Content. Enough.

Why I Still Don’t Have a Career Mentor, up until very recently — And Why That’s Okay

Almost 10 years ago, I was in an interview when the hiring manager asked me a question I still think about: “Do you have a mentor in your career? And why did you choose that person?” My answer was simple and probably unexpected:
“I haven’t found a mentor yet. Maybe because I haven’t come across someone who represents the version of myself I want to be in the next 10 years—as a director, a lead, or even a Chief Digital Officer.” It wasn’t that I didn’t want a mentor. I just hadn’t met someone whose path looked like mine, or where I wanted to go. I didn’t want to follow someone else’s career. I was still figuring out what mine looked like.

two people walking in the park in the evening black and white vishmith blog vlog

Then I turned the question around.

Later in the interview, it was my turn to ask something. And I only had one question—kind of an odd one for an interview, but it came out naturally: “What made you stay here for the past 2 years?” His answer stuck with me:
“I’m content with my life, from what I eat to what I wear to where I go to where I live.” And that hit me. Truth be told, I didn’t know the meaning of the word ‘content’, until I came out of the interview room and Googled it the next minute.

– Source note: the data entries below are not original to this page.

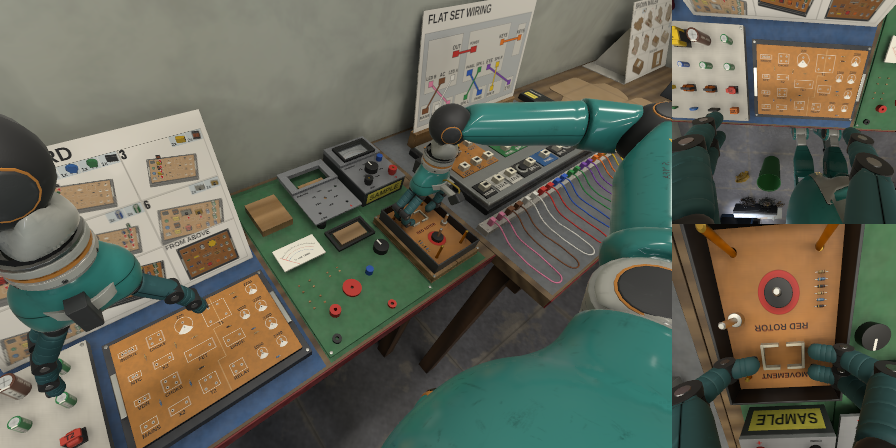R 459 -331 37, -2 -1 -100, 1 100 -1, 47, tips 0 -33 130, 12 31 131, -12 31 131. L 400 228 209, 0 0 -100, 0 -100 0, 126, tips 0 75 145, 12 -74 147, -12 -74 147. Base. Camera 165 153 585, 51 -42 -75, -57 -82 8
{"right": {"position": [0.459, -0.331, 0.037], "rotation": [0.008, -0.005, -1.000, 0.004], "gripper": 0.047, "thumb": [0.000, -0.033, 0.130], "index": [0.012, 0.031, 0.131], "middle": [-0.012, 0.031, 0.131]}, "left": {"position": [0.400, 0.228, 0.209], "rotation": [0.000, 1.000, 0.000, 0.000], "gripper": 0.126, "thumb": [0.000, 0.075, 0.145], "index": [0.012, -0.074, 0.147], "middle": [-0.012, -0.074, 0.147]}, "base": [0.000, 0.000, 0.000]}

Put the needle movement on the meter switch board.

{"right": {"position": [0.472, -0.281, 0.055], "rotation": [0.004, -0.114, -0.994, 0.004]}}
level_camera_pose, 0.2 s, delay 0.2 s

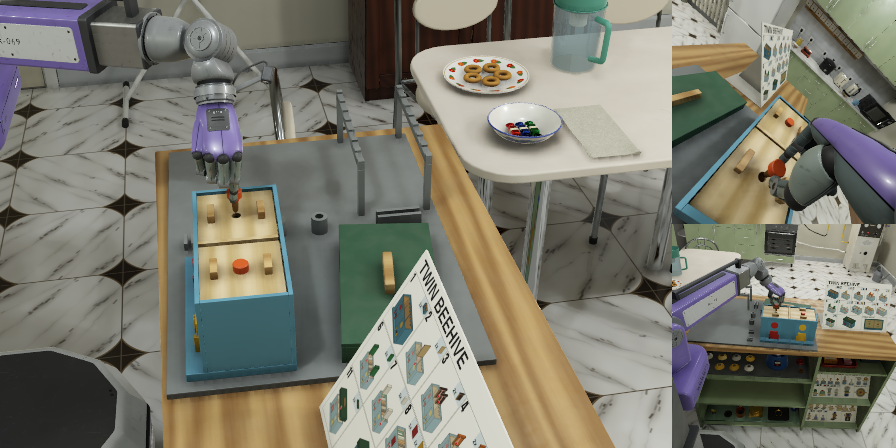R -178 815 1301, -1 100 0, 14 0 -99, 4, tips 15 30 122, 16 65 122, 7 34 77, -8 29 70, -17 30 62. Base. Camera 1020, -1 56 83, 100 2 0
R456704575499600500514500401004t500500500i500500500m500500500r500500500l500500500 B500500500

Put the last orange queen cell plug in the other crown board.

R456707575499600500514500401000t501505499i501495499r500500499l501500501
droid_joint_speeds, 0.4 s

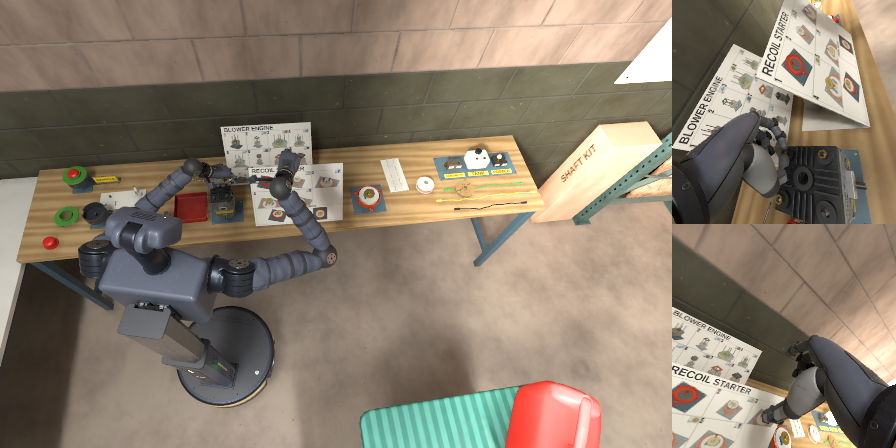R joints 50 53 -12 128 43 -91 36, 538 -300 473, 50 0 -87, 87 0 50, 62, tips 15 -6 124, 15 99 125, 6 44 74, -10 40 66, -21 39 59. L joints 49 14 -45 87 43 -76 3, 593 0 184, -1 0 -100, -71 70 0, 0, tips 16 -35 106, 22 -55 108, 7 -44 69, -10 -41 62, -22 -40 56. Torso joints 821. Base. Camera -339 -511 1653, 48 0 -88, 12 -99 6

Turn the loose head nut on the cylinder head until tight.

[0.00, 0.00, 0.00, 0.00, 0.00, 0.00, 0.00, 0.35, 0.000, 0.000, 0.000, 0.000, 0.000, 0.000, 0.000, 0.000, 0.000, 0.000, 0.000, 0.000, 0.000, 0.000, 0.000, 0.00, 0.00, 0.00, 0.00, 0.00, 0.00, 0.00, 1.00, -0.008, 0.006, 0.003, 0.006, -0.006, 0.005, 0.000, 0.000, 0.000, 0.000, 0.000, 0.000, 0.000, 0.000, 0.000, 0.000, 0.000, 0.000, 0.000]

Content: in a state of peaceful happiness – that’s what Google said.

It felt oddly familiar, but I hadn’t fully understood it until that moment. Interestingly, as a Buddhist, I should know this as this is lesson 101. But still, it hadn’t hit me—not really. Not in a way I could feel in my own life. I kept thinking about that word for a long time. A really long time. And then, in 2020—five years and two months after that interview, during the same month as my birthday—it finally sank in.

Why am I writing this blog?

Honestly, because I know I’ll forget. Not the dates or the events, but the stuff that matters. The feelings. The shifts. The way certain things hit me at the time. I’m writing it down so I don’t keep it all in my head, because when I do, it just sits there and drains energy. Quietly. Constantly. And maybe more than that, I’m writing this to remind myself what it means to be content. It took me years to actually grasp it—not just the word, but what it feels like. So yeah, this is me putting it into words. For myself, first. And if it helps someone else along the way, even better.

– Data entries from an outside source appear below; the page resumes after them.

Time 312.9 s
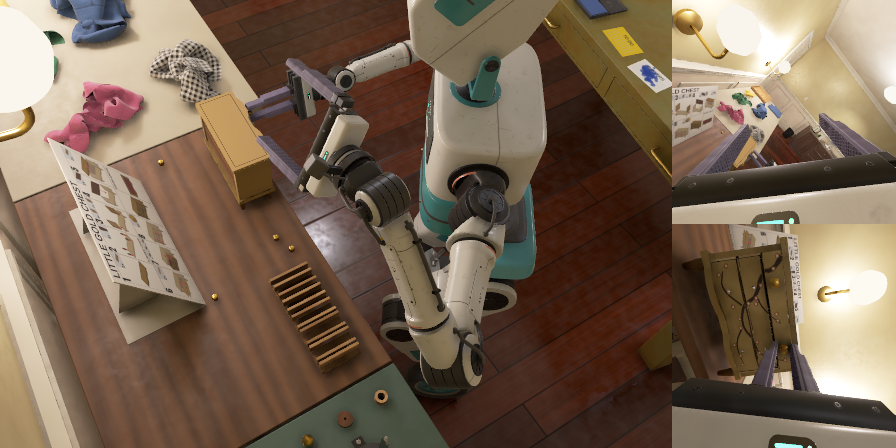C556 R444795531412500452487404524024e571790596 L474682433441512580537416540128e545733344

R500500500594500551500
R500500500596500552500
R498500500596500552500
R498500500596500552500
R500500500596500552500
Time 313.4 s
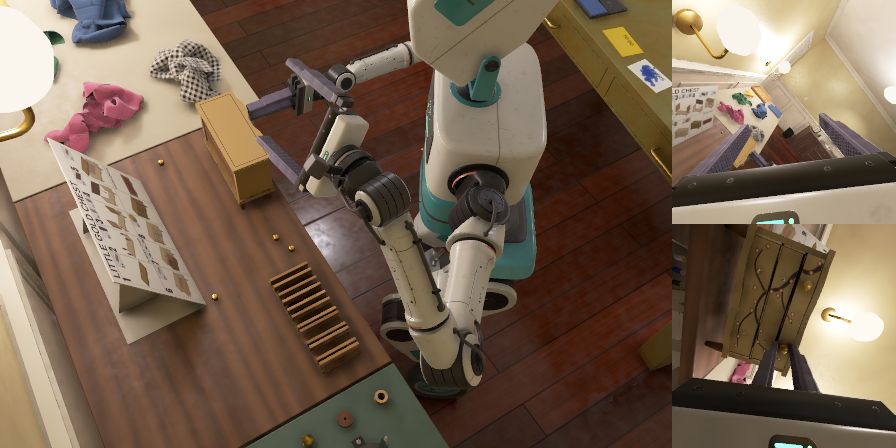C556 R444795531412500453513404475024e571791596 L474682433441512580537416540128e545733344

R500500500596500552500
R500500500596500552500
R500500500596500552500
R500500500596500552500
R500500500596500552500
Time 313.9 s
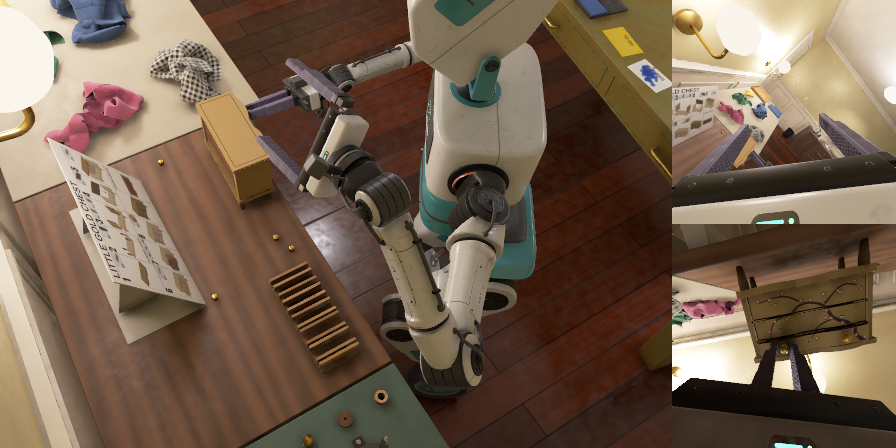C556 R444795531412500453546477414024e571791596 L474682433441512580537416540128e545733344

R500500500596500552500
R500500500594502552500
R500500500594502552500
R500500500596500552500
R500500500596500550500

content written by vishmith in blog explaining about the theory of fisherman

Theory of content from Timeless Simplicity by John Lane

“The industrialist was horrified to find the fisherman lying beside his boat, smoking a pipe.”

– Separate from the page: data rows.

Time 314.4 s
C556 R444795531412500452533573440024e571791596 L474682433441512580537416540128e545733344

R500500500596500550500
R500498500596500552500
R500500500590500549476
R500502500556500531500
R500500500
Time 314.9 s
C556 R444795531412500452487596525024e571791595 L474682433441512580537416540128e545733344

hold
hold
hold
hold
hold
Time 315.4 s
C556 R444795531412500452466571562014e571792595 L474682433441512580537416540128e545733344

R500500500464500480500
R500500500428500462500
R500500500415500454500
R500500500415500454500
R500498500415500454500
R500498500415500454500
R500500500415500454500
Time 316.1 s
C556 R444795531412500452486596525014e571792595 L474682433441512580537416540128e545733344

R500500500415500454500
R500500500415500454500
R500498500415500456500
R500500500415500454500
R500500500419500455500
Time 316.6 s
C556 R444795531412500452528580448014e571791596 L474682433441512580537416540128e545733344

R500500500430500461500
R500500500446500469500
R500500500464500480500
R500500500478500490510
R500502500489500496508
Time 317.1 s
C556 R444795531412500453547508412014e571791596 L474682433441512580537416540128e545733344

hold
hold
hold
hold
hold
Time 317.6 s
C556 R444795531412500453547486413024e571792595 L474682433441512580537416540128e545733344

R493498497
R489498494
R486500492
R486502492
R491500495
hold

Industrialist: Why aren’t you fishing?

Fisherman: Because I have caught enough fish for the day.

Industrialist: Why don’t you catch some more?

Fisherman: What would I do with them?

Industrialist: Earn more money. Then you could have a motor fixed to your boat and go into deeper waters and catch more fish. That would bring you money to buy nylon nets—so more fish, more money. Soon you would have enough to buy two boats, even a fleet of boats. Then you could be rich like me.

Fisherman: What would I do then?

Industrialist: Then you could sit back and enjoy life.

Fisherman: What do you think I’m doing now?

This story has always stayed with me. I come back to it often—especially when I start looking outward for something more, something that feels like it should be missing. But every time I read it, it reminds me: I already have enough.

Since mid-2020, I’ve been able to feel that word—content—not just understand it. I’ve lived it. In what I eat, what I wear, and how I show up every day. But more than anything, I’m content with the choices I make. Not because they’re always right or certain, but because they’re mine. And I’m learning to trust them.

That’s what this has been about. Learning to be okay without a mentor. Learning to be okay not having it all figured out. Learning that enough doesn’t mean settling—it means arriving.